According to Facebook, the feature enables administrators of groups to immediately remove both fresh postings that have been flagged as containing inaccurate material and older statements that have since been proven false.

owned by meta Facebook releases a technology that allows group administrators to automatically weed out assertions that have been refuted since they were posted.

Before the US midterm elections and as Facebook-parent Meta continues to fend off critics who claim it does not do enough to combat disinformation on its services, group admins now have the option to submit false information to a “quarantine queue.”

According to Facebook, the feature enables administrators of groups to immediately remove both fresh postings that have been flagged as containing inaccurate material and older statements that have since been proven false.

“Group admins can automatically transfer posts containing material assessed as false by third-party fact-checkers to pending postings so that the admins can evaluate the posts before deleting them,” said Tom Alison, head of Facebook. “This helps ensure content is more credible for the broader community.”

Aiming at a section of the vast network that has aroused particular worry from misinformation watch dogs, Facebook started letting groups automatically reject new posts tagged as containing incorrect information earlier in March.

Facebook Groups, which enable members to congregate around subjects ranging from parenting to politics, are used by more than 1.8 billion people each month.

However, detractors claim that because the groups may draw sizable crowds of people who share their opinions and are gathered around a certain subject, they are ripe for the dissemination of incorrect or misleading information.

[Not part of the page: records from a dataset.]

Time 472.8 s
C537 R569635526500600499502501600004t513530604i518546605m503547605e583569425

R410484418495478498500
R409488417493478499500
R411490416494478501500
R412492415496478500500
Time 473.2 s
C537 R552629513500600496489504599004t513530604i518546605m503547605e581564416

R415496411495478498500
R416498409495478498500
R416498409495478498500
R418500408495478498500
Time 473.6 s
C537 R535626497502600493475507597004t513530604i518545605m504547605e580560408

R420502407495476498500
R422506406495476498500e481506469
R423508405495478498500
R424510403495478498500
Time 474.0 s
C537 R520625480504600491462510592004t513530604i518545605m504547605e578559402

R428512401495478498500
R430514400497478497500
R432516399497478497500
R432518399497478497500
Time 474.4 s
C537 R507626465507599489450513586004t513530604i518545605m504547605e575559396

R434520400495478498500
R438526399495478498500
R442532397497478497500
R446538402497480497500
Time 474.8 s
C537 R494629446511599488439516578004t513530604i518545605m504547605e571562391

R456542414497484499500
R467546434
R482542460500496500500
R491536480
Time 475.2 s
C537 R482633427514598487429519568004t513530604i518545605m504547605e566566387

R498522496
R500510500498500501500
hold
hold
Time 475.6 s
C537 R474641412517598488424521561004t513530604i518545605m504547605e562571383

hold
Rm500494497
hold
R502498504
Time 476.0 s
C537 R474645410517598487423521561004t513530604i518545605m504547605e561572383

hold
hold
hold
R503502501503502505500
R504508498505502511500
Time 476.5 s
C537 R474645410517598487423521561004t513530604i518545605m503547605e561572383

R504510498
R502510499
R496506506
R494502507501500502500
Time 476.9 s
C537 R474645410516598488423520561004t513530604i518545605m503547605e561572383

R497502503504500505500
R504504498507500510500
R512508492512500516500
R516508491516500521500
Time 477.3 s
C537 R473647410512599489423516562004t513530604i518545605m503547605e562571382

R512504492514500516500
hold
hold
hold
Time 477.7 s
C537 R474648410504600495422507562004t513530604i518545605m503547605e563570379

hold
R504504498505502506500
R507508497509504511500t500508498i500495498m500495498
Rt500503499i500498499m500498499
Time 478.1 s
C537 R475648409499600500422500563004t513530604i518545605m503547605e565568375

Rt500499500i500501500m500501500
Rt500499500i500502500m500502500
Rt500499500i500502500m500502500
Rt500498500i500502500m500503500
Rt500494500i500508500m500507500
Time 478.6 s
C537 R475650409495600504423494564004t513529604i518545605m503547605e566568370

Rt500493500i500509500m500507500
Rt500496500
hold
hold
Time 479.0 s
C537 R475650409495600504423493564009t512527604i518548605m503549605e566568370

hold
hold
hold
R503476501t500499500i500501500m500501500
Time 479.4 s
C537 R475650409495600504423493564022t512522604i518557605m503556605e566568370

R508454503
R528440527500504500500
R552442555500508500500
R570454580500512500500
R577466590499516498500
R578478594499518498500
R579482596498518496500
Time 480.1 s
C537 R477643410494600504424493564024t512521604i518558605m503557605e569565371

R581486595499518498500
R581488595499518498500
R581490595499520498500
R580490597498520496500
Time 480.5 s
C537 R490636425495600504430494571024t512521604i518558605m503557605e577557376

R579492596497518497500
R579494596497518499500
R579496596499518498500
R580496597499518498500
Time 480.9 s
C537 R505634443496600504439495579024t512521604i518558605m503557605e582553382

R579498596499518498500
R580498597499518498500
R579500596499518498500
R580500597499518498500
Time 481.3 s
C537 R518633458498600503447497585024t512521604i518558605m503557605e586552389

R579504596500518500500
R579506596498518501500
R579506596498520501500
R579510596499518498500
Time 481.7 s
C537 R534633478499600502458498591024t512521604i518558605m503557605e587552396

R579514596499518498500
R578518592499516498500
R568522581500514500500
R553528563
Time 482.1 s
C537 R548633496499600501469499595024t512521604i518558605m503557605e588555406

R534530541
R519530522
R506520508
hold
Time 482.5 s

The misinformation-sifting tool was one of the improvements made to help administrators manage groups more easily.

Mark Zuckerberg, CEO of Meta, wrote in a post that “about 100 million new group memberships are added to Facebook every day, which is kind of astounding,” and he pledged to continue developing new capabilities for “ever deeper connections around common interests.”

According to Alison, Meta’s vision of the future, in which online activity takes place in virtual environments known as the metaverse, includes the evolution of groups.

“Technology is developing quickly. More specifically, we’re developing it, making investments in services and research that will contribute to the reality of the metaverse, “Adds Alison.